Handoff Debt: The Rediscovery Cost When Coding Agents Take Over Interrupted Tasks
Researchers introduce 'handoff debt,' a framework measuring the efficiency cost when coding agents resume interrupted tasks from incomplete states. Testing across 75 tasks and 724 takeover runs, they found that providing context-bearing handoff information (traces, notes, structured documentation) reduces agent event counts by 20-59% and token consumption by 42-63% compared to repository-only takeover, suggesting current agent benchmarks underestimate real-world deployment costs.
The study addresses a critical gap between how coding agents are evaluated in controlled benchmarks and how they operate in real software development workflows. Traditional benchmarks measure whether a single agent can solve a task in one uninterrupted session, but production environments involve task handoffs between agents, developers, and systems. This research quantifies 'handoff debt'—the cognitive and computational overhead required when an agent must understand and rebuild context from a predecessor's incomplete work.
The experimental protocol is rigorous: researchers interrupted agents at deterministic points, froze repositories, and measured how successor agents performed under four information conditions. The dramatic efficiency improvements—42-63% reduction in prompt tokens—suggest that context quality directly impacts agent performance.
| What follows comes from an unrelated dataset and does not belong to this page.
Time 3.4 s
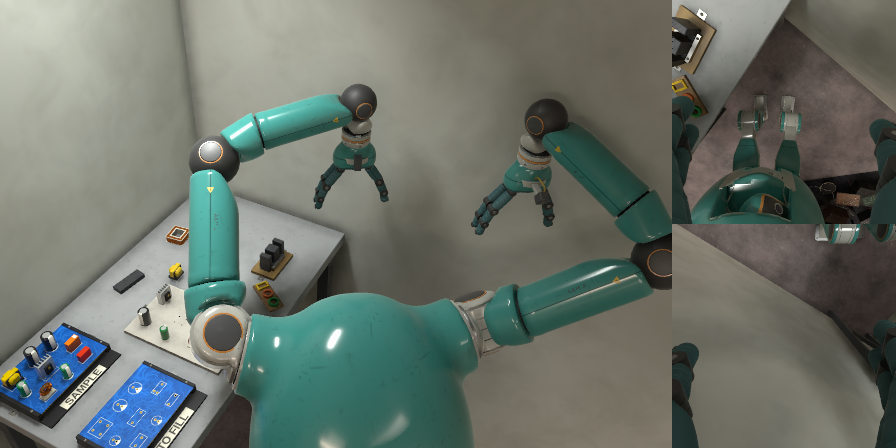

However, the modest and model-dependent effects on solve rates indicate that efficiency gains don't necessarily translate to higher success rates; agents may simply work more intelligently rather than solve previously unsolvable tasks.
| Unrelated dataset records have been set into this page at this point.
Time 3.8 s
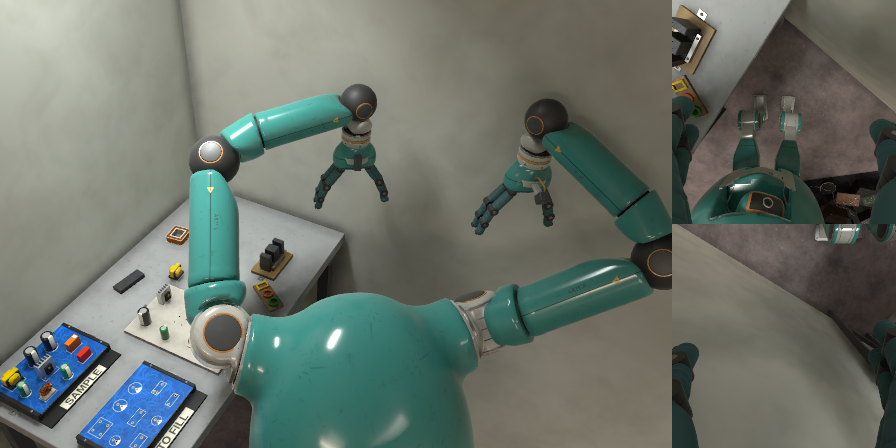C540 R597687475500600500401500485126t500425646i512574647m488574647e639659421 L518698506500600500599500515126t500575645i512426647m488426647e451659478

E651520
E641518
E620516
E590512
This research carries significant implications for evaluating AI coding systems. Current benchmarks optimizing for solve-rate miss a crucial dimension: operational cost. In production environments where token consumption drives infrastructure expenses and latency matters, these efficiency differences compound substantially. The findings also highlight why engineering practices matter—structured documentation and clear handoff protocols directly reduce computational waste. For teams deploying coding agents at scale, this suggests that systematic knowledge management around task context becomes as important as agent capability itself.
- →Structured handoff information reduces median agent work by 20-59%, revealing hidden costs in standard benchmarking methodologies.
- →Prompt token consumption drops 42-63% when agents receive context beyond raw repository state, directly impacting operational costs.
- →Task handoffs represent a real-world dimension absent from current coding-agent benchmarks, skewing performance assessments.
- →Solve-rate improvements from better handoffs are modest and model-dependent, suggesting efficiency gains matter more than success rates.
- →Production deployment of coding agents should prioritize systematic context management and structured documentation for cost-effective operations.